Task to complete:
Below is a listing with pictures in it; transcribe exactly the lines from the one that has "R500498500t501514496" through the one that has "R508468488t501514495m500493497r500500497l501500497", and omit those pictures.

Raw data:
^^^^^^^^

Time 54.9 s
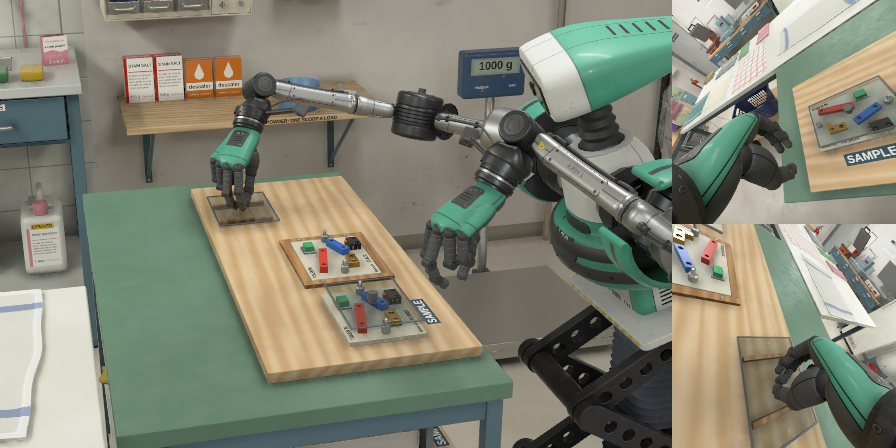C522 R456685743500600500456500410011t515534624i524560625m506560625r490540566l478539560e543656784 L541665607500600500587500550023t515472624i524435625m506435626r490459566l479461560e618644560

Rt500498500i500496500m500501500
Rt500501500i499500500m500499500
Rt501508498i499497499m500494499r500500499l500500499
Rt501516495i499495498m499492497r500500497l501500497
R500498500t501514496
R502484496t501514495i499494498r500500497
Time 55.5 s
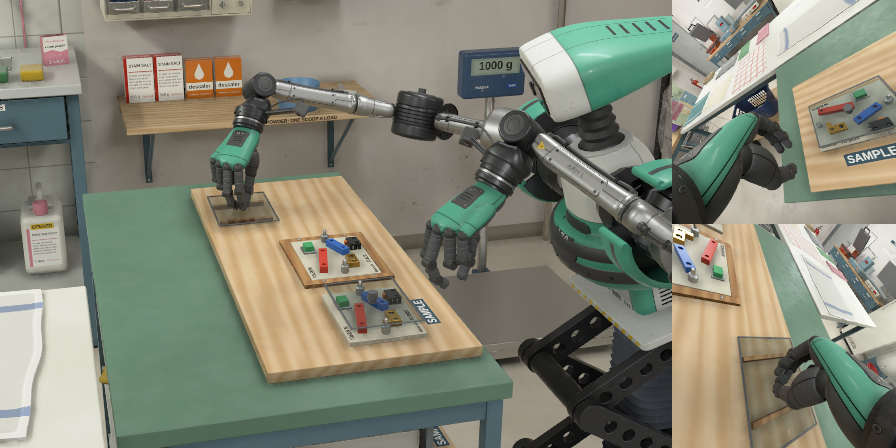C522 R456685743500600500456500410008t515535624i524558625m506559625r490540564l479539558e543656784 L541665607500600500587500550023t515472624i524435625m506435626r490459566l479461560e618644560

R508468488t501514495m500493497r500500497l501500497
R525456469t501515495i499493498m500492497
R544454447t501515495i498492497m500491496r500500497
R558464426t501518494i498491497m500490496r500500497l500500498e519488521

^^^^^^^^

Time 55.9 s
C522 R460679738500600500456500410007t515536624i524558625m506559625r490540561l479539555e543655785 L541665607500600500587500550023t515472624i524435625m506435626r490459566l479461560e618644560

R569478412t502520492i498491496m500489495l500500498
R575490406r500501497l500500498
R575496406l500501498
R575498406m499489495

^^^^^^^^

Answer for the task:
R500498500t501514496
R502484496t501514495i499494498r500500497
Time 55.5 s
C522 R456685743500600500456500410008t515535624i524558625m506559625r490540564l479539558e543656784 L541665607500600500587500550023t515472624i524435625m506435626r490459566l479461560e618644560

R508468488t501514495m500493497r500500497l501500497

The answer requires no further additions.